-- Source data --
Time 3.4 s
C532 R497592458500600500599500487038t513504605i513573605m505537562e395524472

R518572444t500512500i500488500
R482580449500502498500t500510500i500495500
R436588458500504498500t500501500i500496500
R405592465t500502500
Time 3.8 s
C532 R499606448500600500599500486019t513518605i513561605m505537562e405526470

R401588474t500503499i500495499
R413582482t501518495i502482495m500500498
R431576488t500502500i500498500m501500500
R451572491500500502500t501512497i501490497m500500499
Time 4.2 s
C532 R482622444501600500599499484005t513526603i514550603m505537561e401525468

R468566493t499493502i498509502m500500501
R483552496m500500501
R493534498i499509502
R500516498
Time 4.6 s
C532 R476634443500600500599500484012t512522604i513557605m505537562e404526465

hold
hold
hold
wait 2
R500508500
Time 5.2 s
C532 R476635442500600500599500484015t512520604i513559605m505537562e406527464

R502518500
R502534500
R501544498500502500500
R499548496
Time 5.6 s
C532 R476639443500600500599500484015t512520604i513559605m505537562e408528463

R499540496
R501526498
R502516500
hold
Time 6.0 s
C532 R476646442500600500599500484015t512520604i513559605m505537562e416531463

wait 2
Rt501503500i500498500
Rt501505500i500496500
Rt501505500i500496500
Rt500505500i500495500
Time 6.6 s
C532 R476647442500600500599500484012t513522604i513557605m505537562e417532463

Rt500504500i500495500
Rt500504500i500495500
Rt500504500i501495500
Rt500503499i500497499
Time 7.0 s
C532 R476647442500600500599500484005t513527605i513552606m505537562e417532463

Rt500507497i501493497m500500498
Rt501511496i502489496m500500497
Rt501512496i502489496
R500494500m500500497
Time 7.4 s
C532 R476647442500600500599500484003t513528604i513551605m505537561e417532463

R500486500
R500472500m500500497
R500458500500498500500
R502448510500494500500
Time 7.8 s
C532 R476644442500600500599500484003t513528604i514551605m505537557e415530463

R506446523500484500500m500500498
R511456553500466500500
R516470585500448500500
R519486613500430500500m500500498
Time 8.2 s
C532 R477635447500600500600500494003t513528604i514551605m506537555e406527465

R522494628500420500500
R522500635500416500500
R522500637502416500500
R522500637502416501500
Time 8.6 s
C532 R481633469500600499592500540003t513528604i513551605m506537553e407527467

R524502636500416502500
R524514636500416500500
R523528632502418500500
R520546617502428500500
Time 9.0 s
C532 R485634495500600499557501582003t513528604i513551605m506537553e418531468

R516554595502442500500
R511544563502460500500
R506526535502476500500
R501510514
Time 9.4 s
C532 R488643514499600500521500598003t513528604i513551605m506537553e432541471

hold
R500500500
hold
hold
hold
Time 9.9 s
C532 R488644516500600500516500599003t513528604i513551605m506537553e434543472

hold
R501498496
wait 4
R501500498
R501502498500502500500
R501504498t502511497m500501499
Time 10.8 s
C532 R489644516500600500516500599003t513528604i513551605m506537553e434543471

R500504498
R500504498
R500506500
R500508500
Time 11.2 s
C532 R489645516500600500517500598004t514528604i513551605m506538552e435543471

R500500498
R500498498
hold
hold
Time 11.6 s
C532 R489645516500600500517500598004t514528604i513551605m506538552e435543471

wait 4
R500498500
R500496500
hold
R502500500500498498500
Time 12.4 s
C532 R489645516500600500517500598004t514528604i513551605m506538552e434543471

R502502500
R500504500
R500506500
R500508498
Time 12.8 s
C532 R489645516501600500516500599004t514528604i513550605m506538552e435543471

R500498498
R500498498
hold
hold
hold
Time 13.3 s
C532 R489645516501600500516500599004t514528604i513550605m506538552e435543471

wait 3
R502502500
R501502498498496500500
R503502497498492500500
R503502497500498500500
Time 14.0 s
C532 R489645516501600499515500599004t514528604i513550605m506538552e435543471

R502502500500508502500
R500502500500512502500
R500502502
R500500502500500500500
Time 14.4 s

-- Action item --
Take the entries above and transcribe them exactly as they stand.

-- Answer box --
Time 3.4 s
C532 R497592458500600500599500487038t513504605i513573605m505537562e395524472

R518572444t500512500i500488500
R482580449500502498500t500510500i500495500
R436588458500504498500t500501500i500496500
R405592465t500502500
Time 3.8 s
C532 R499606448500600500599500486019t513518605i513561605m505537562e405526470

R401588474t500503499i500495499
R413582482t501518495i502482495m500500498
R431576488t500502500i500498500m501500500
R451572491500500502500t501512497i501490497m500500499
Time 4.2 s
C532 R482622444501600500599499484005t513526603i514550603m505537561e401525468

R468566493t499493502i498509502m500500501
R483552496m500500501
R493534498i499509502
R500516498
Time 4.6 s
C532 R476634443500600500599500484012t512522604i513557605m505537562e404526465

hold
hold
hold
wait 2
R500508500
Time 5.2 s
C532 R476635442500600500599500484015t512520604i513559605m505537562e406527464

R502518500
R502534500
R501544498500502500500
R499548496
Time 5.6 s
C532 R476639443500600500599500484015t512520604i513559605m505537562e408528463

R499540496
R501526498
R502516500
hold
Time 6.0 s
C532 R476646442500600500599500484015t512520604i513559605m505537562e416531463

wait 2
Rt501503500i500498500
Rt501505500i500496500
Rt501505500i500496500
Rt500505500i500495500
Time 6.6 s
C532 R476647442500600500599500484012t513522604i513557605m505537562e417532463

Rt500504500i500495500
Rt500504500i500495500
Rt500504500i501495500
Rt500503499i500497499
Time 7.0 s
C532 R476647442500600500599500484005t513527605i513552606m505537562e417532463

Rt500507497i501493497m500500498
Rt501511496i502489496m500500497
Rt501512496i502489496
R500494500m500500497
Time 7.4 s
C532 R476647442500600500599500484003t513528604i513551605m505537561e417532463

R500486500
R500472500m500500497
R500458500500498500500
R502448510500494500500
Time 7.8 s
C532 R476644442500600500599500484003t513528604i514551605m505537557e415530463

R506446523500484500500m500500498
R511456553500466500500
R516470585500448500500
R519486613500430500500m500500498
Time 8.2 s
C532 R477635447500600500600500494003t513528604i514551605m506537555e406527465

R522494628500420500500
R522500635500416500500
R522500637502416500500
R522500637502416501500
Time 8.6 s
C532 R481633469500600499592500540003t513528604i513551605m506537553e407527467

R524502636500416502500
R524514636500416500500
R523528632502418500500
R520546617502428500500
Time 9.0 s
C532 R485634495500600499557501582003t513528604i513551605m506537553e418531468

R516554595502442500500
R511544563502460500500
R506526535502476500500
R501510514
Time 9.4 s
C532 R488643514499600500521500598003t513528604i513551605m506537553e432541471

hold
R500500500
hold
hold
hold
Time 9.9 s
C532 R488644516500600500516500599003t513528604i513551605m506537553e434543472

hold
R501498496
wait 4
R501500498
R501502498500502500500
R501504498t502511497m500501499
Time 10.8 s
C532 R489644516500600500516500599003t513528604i513551605m506537553e434543471

R500504498
R500504498
R500506500
R500508500
Time 11.2 s
C532 R489645516500600500517500598004t514528604i513551605m506538552e435543471

R500500498
R500498498
hold
hold
Time 11.6 s
C532 R489645516500600500517500598004t514528604i513551605m506538552e435543471

wait 4
R500498500
R500496500
hold
R502500500500498498500
Time 12.4 s
C532 R489645516500600500517500598004t514528604i513551605m506538552e434543471

R502502500
R500504500
R500506500
R500508498
Time 12.8 s
C532 R489645516501600500516500599004t514528604i513550605m506538552e435543471

R500498498
R500498498
hold
hold
hold
Time 13.3 s
C532 R489645516501600500516500599004t514528604i513550605m506538552e435543471

wait 3
R502502500
R501502498498496500500
R503502497498492500500
R503502497500498500500
Time 14.0 s
C532 R489645516501600499515500599004t514528604i513550605m506538552e435543471

R502502500500508502500
R500502500500512502500
R500502502
R500500502500500500500
Time 14.4 s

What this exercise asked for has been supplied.